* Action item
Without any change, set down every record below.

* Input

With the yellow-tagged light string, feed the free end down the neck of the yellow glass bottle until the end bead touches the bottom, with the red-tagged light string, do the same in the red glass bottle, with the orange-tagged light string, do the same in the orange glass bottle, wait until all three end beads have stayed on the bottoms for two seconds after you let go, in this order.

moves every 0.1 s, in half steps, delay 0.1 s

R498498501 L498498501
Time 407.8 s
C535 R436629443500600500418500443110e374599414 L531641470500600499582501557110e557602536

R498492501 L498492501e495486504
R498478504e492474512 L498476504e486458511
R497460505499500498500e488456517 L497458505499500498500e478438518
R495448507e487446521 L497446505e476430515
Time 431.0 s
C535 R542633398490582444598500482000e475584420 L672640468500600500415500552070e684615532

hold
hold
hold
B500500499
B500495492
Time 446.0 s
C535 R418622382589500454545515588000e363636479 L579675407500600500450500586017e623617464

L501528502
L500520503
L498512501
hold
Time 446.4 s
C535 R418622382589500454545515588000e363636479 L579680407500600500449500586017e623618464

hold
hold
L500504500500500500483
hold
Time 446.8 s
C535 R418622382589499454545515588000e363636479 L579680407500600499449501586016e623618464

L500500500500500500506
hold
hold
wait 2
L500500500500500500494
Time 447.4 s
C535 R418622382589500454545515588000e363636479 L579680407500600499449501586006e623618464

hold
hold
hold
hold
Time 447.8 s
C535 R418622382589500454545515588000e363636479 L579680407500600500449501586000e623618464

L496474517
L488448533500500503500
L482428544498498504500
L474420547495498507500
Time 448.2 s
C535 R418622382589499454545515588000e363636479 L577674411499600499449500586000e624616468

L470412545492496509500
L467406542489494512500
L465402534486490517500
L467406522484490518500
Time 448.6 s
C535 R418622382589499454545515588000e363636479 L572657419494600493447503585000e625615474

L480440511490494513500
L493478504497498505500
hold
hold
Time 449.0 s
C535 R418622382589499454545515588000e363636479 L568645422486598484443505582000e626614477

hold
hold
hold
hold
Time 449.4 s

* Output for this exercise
With the yellow-tagged light string, feed the free end down the neck of the yellow glass bottle until the end bead touches the bottom, with the red-tagged light string, do the same in the red glass bottle, with the orange-tagged light string, do the same in the orange glass bottle, wait until all three end beads have stayed on the bottoms for two seconds after you let go, in this order.

moves every 0.1 s, in half steps, delay 0.1 s

R498498501 L498498501
Time 407.8 s
C535 R436629443500600500418500443110e374599414 L531641470500600499582501557110e557602536

R498492501 L498492501e495486504
R498478504e492474512 L498476504e486458511
R497460505499500498500e488456517 L497458505499500498500e478438518
R495448507e487446521 L497446505e476430515
Time 431.0 s
C535 R542633398490582444598500482000e475584420 L672640468500600500415500552070e684615532

hold
hold
hold
B500500499
B500495492
Time 446.0 s
C535 R418622382589500454545515588000e363636479 L579675407500600500450500586017e623617464

L501528502
L500520503
L498512501
hold
Time 446.4 s
C535 R418622382589500454545515588000e363636479 L579680407500600500449500586017e623618464

hold
hold
L500504500500500500483
hold
Time 446.8 s
C535 R418622382589499454545515588000e363636479 L579680407500600499449501586016e623618464

L500500500500500500506
hold
hold
wait 2
L500500500500500500494
Time 447.4 s
C535 R418622382589500454545515588000e363636479 L579680407500600499449501586006e623618464

hold
hold
hold
hold
Time 447.8 s
C535 R418622382589500454545515588000e363636479 L579680407500600500449501586000e623618464

L496474517
L488448533500500503500
L482428544498498504500
L474420547495498507500
Time 448.2 s
C535 R418622382589499454545515588000e363636479 L577674411499600499449500586000e624616468

L470412545492496509500
L467406542489494512500
L465402534486490517500
L467406522484490518500
Time 448.6 s
C535 R418622382589499454545515588000e363636479 L572657419494600493447503585000e625615474

L480440511490494513500
L493478504497498505500
hold
hold
Time 449.0 s
C535 R418622382589499454545515588000e363636479 L568645422486598484443505582000e626614477

hold
hold
hold
hold
Time 449.4 s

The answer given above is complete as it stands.